The term originally referred only to a knitted sleeveless vest, but later it expanded to include other types of garment. Coco Chanel is credited with popularizing cardigans for women because "she hated how tight-necked men's sweaters messed up her hair when she pulled them over her head." The garment is mostly associated with the college culture of the Roaring Twenties and early 1930s, being also popular throughout the 1950s, 1970s, 1990s, 2000s and into the early 2010s.

==Usage==
Plain cardigans are often worn over shirts and inside suit jackets as a less formal version of the waistcoat or vest that restrains the necktie when the jacket has been removed.
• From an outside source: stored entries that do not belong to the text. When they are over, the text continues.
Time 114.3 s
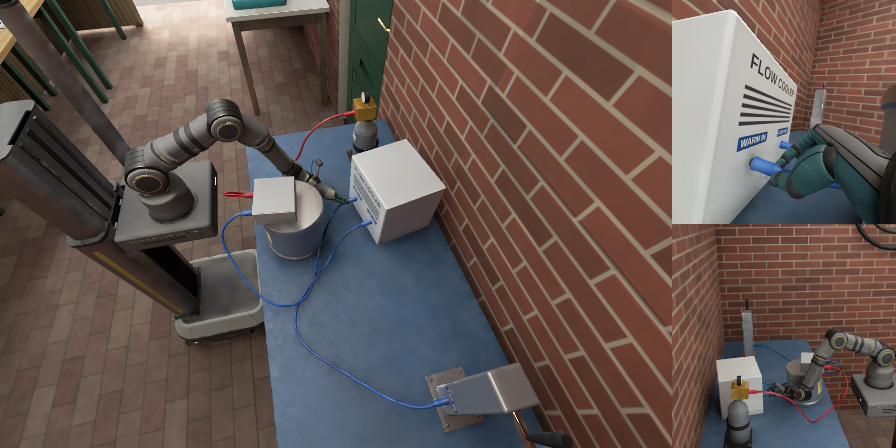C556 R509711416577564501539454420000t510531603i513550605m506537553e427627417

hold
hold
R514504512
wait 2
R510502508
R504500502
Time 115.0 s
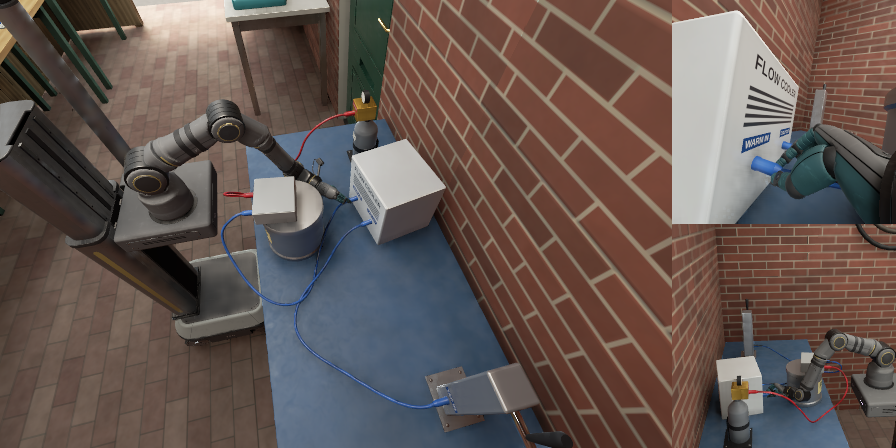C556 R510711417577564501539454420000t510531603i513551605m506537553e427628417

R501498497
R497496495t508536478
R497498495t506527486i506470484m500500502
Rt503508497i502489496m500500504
They are versatile and can be worn in casual or formal settings and in any season, but they are most often worn in cool weather.

The monochromatic cardigan, in sleeved or vest form, is a conservative fashion staple. As an item of formal clothing for any gender, it may be worn over a dress shirt. Less formally, it may be worn over a T-shirt.

Varsity letters for college and high school sports teams have been applied to cardigans and letterman jackets.